You Have the Right to Remain Silent
Lord, my heart is not haughty, Nor my eyes lofty. Neither do I concern myself with great matters, Nor with things too profound for me. Surely I have calmed and quieted my soul, Like a weaned child with his mother; Like a weaned child is my soul within me.
In 1758, Princeton College called Jonathan Edwards to be their next President. The New England theologian went ahead of his wife, Sarah, to begin the new job while she stayed back to wrap things up on the home front. In the in-between, Edwards dies tragically through a small pox inoculation. Sarah receives the news by courier explaining the tragic facts. They had been married for more than thirty years, and were deeply in love. Left alone with a brood of children to raise and suffering from rheumatism to such a degree that she could hardly write, she scribbles out this note to her grown daughter Esther: "What shall I say? A holy and good God has covered us with a black cloud. O that we may kiss the rod, and lay our hands on our mouth! The Lord has done it. He has made me adore his goodness, that we had him [Jonathan] so long. But my God lives; and he has my heart ... We are all given to God; and there I am, and love to be."

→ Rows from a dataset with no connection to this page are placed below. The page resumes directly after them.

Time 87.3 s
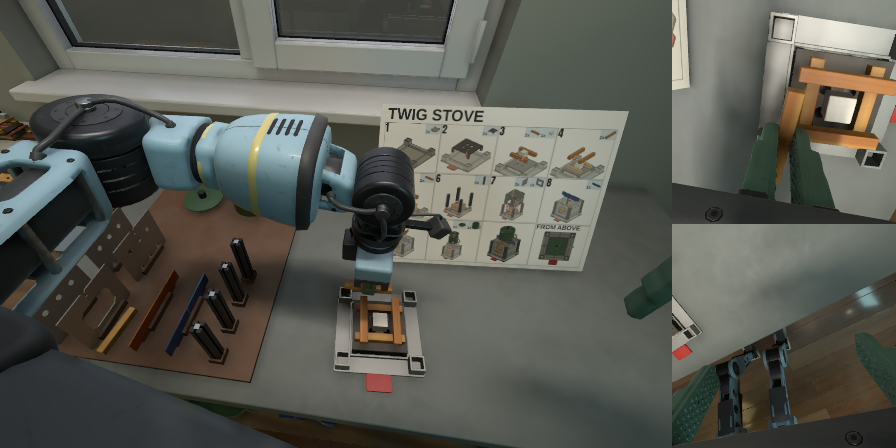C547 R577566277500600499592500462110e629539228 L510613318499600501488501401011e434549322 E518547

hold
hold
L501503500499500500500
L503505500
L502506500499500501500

Sarah Edwards's silence, and submission before God in the face of such suffering is a model response we would all do well to emulate. She accepts her trial as from the hand of God, and reflexively places her own hand over her mouth to prevent the questioning of God's ways, and wisdom (Job 40:4). She finds resolution for her pain not in understanding, but in faith (Job 13:15; 23:10). She trusts herself, and family to the unending love, and unerring sovereignty of God. She believed that God was too kind to be cruel, too wise to make a mistake, and too deep to explain himself.

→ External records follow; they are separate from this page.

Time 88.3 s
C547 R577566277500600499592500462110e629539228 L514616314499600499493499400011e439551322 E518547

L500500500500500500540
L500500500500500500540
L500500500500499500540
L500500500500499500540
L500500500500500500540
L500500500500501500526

King David in Psalm 131 models this pattern of saying nothing against God, and trusting God implicitly amidst life's crosses and losses. In Psalm 131:1 the psalmist admits that he found an inner calm and contentment. He had quieted his soul like a weaned child, by trusting God with those things that were hard to understand. He had stopped trying to make sense of those things that seemed unreasonable, and inexplicable! He says: "Neither do I concern myself with great matters, nor with things to profound for me." The word "profound" is the same word that appears in Genesis 18:14 where it is translated "hard or difficult". It speaks of things that are God-sized, things beyond our comprehension (Deut. 17:8). We are speaking about things too big, and too baffling for us to get our heads around (Psa. 139:6; Job 42:3). While God has made Himself known, and can be known, there are things about Him and His dealings with us that are past finding out (Deut. 29:29; Isa. 55:8-9; Rom. 11:33). It is then that we need to follow the examples of King David and Sarah Edwards! We ought not to busy ourselves with problems we cannot solve, or questions we cannot answer. We need to give God credit for understanding a few more things than we do. As Spurgeon notes: "Where we cannot trace the hand of God we need to trust the heart of God (Psa. 46:10; Isa. 50:10).
Heavenly Father, In silence I am learning to trust You. The days that are characterized by dark clouds are opportunities to experience an inner calm based on the fact that You are kind and not cruel. I know that I do not understand all things or fully comprehend the ways You work. But I trust You and will kiss the rod and lay my hands on my mouth. Amen.